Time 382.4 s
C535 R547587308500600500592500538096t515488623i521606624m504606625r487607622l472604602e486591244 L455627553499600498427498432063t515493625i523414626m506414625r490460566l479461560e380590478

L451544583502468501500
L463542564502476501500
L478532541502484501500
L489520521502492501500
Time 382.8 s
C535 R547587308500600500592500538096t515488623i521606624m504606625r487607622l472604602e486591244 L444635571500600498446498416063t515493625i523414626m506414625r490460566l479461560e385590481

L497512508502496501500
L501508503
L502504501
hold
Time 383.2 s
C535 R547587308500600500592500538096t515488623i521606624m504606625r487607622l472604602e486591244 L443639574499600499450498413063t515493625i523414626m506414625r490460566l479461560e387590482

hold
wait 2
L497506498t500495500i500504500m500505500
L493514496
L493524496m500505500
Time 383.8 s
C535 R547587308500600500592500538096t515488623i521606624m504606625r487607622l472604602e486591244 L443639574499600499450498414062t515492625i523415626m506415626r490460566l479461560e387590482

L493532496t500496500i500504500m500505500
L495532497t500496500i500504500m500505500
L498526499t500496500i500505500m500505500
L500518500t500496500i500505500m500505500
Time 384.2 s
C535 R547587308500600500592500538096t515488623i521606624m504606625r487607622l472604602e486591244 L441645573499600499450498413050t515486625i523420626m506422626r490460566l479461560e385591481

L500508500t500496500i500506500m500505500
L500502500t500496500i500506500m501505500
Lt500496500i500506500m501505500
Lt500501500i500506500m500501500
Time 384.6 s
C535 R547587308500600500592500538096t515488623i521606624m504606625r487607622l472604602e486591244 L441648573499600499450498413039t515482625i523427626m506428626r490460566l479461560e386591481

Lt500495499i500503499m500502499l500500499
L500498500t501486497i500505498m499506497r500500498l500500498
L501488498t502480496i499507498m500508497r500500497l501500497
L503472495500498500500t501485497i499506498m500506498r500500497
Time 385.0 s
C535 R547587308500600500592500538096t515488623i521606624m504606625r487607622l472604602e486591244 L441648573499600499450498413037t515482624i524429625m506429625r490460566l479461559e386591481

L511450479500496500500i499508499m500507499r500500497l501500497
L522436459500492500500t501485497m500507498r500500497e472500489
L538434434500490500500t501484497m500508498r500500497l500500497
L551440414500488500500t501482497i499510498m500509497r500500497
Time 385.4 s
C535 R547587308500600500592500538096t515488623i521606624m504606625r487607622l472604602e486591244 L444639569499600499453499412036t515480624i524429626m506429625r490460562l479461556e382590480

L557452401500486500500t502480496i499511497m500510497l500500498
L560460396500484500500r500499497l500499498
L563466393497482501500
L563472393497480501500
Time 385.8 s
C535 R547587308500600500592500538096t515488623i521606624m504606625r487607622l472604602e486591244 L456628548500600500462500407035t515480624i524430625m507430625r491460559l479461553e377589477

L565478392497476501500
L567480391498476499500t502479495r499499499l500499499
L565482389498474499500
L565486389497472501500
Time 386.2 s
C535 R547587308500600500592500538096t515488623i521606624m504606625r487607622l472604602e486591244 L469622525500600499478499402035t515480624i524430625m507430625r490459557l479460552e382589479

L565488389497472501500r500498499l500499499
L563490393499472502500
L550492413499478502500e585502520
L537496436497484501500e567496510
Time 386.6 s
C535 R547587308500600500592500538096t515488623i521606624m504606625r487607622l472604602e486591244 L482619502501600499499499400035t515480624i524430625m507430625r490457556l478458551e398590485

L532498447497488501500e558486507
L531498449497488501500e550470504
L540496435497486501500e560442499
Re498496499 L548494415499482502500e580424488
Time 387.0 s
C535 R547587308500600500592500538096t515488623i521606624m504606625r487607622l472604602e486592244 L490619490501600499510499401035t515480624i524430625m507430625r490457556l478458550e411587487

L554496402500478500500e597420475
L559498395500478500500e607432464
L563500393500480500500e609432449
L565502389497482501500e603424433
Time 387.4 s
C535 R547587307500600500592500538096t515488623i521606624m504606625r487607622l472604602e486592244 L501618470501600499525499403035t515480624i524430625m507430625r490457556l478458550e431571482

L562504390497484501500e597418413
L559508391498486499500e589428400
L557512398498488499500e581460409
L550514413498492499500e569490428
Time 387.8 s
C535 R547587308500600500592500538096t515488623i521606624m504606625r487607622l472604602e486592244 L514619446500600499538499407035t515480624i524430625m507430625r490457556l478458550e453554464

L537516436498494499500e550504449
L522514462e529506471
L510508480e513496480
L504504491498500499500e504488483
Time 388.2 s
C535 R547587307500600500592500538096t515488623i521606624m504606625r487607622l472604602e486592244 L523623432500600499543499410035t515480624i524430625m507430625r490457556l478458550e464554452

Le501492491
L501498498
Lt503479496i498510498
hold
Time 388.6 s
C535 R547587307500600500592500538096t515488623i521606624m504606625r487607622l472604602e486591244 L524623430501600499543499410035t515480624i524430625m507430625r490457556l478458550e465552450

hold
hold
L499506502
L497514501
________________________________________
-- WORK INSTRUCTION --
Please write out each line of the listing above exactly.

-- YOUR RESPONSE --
Time 382.4 s
C535 R547587308500600500592500538096t515488623i521606624m504606625r487607622l472604602e486591244 L455627553499600498427498432063t515493625i523414626m506414625r490460566l479461560e380590478

L451544583502468501500
L463542564502476501500
L478532541502484501500
L489520521502492501500
Time 382.8 s
C535 R547587308500600500592500538096t515488623i521606624m504606625r487607622l472604602e486591244 L444635571500600498446498416063t515493625i523414626m506414625r490460566l479461560e385590481

L497512508502496501500
L501508503
L502504501
hold
Time 383.2 s
C535 R547587308500600500592500538096t515488623i521606624m504606625r487607622l472604602e486591244 L443639574499600499450498413063t515493625i523414626m506414625r490460566l479461560e387590482

hold
wait 2
L497506498t500495500i500504500m500505500
L493514496
L493524496m500505500
Time 383.8 s
C535 R547587308500600500592500538096t515488623i521606624m504606625r487607622l472604602e486591244 L443639574499600499450498414062t515492625i523415626m506415626r490460566l479461560e387590482

L493532496t500496500i500504500m500505500
L495532497t500496500i500504500m500505500
L498526499t500496500i500505500m500505500
L500518500t500496500i500505500m500505500
Time 384.2 s
C535 R547587308500600500592500538096t515488623i521606624m504606625r487607622l472604602e486591244 L441645573499600499450498413050t515486625i523420626m506422626r490460566l479461560e385591481

L500508500t500496500i500506500m500505500
L500502500t500496500i500506500m501505500
Lt500496500i500506500m501505500
Lt500501500i500506500m500501500
Time 384.6 s
C535 R547587308500600500592500538096t515488623i521606624m504606625r487607622l472604602e486591244 L441648573499600499450498413039t515482625i523427626m506428626r490460566l479461560e386591481

Lt500495499i500503499m500502499l500500499
L500498500t501486497i500505498m499506497r500500498l500500498
L501488498t502480496i499507498m500508497r500500497l501500497
L503472495500498500500t501485497i499506498m500506498r500500497
Time 385.0 s
C535 R547587308500600500592500538096t515488623i521606624m504606625r487607622l472604602e486591244 L441648573499600499450498413037t515482624i524429625m506429625r490460566l479461559e386591481

L511450479500496500500i499508499m500507499r500500497l501500497
L522436459500492500500t501485497m500507498r500500497e472500489
L538434434500490500500t501484497m500508498r500500497l500500497
L551440414500488500500t501482497i499510498m500509497r500500497
Time 385.4 s
C535 R547587308500600500592500538096t515488623i521606624m504606625r487607622l472604602e486591244 L444639569499600499453499412036t515480624i524429626m506429625r490460562l479461556e382590480

L557452401500486500500t502480496i499511497m500510497l500500498
L560460396500484500500r500499497l500499498
L563466393497482501500
L563472393497480501500
Time 385.8 s
C535 R547587308500600500592500538096t515488623i521606624m504606625r487607622l472604602e486591244 L456628548500600500462500407035t515480624i524430625m507430625r491460559l479461553e377589477

L565478392497476501500
L567480391498476499500t502479495r499499499l500499499
L565482389498474499500
L565486389497472501500
Time 386.2 s
C535 R547587308500600500592500538096t515488623i521606624m504606625r487607622l472604602e486591244 L469622525500600499478499402035t515480624i524430625m507430625r490459557l479460552e382589479

L565488389497472501500r500498499l500499499
L563490393499472502500
L550492413499478502500e585502520
L537496436497484501500e567496510
Time 386.6 s
C535 R547587308500600500592500538096t515488623i521606624m504606625r487607622l472604602e486591244 L482619502501600499499499400035t515480624i524430625m507430625r490457556l478458551e398590485

L532498447497488501500e558486507
L531498449497488501500e550470504
L540496435497486501500e560442499
Re498496499 L548494415499482502500e580424488
Time 387.0 s
C535 R547587308500600500592500538096t515488623i521606624m504606625r487607622l472604602e486592244 L490619490501600499510499401035t515480624i524430625m507430625r490457556l478458550e411587487

L554496402500478500500e597420475
L559498395500478500500e607432464
L563500393500480500500e609432449
L565502389497482501500e603424433
Time 387.4 s
C535 R547587307500600500592500538096t515488623i521606624m504606625r487607622l472604602e486592244 L501618470501600499525499403035t515480624i524430625m507430625r490457556l478458550e431571482

L562504390497484501500e597418413
L559508391498486499500e589428400
L557512398498488499500e581460409
L550514413498492499500e569490428
Time 387.8 s
C535 R547587308500600500592500538096t515488623i521606624m504606625r487607622l472604602e486592244 L514619446500600499538499407035t515480624i524430625m507430625r490457556l478458550e453554464

L537516436498494499500e550504449
L522514462e529506471
L510508480e513496480
L504504491498500499500e504488483
Time 388.2 s
C535 R547587307500600500592500538096t515488623i521606624m504606625r487607622l472604602e486592244 L523623432500600499543499410035t515480624i524430625m507430625r490457556l478458550e464554452

Le501492491
L501498498
Lt503479496i498510498
hold
Time 388.6 s
C535 R547587307500600500592500538096t515488623i521606624m504606625r487607622l472604602e486591244 L524623430501600499543499410035t515480624i524430625m507430625r490457556l478458550e465552450

hold
hold
L499506502
L497514501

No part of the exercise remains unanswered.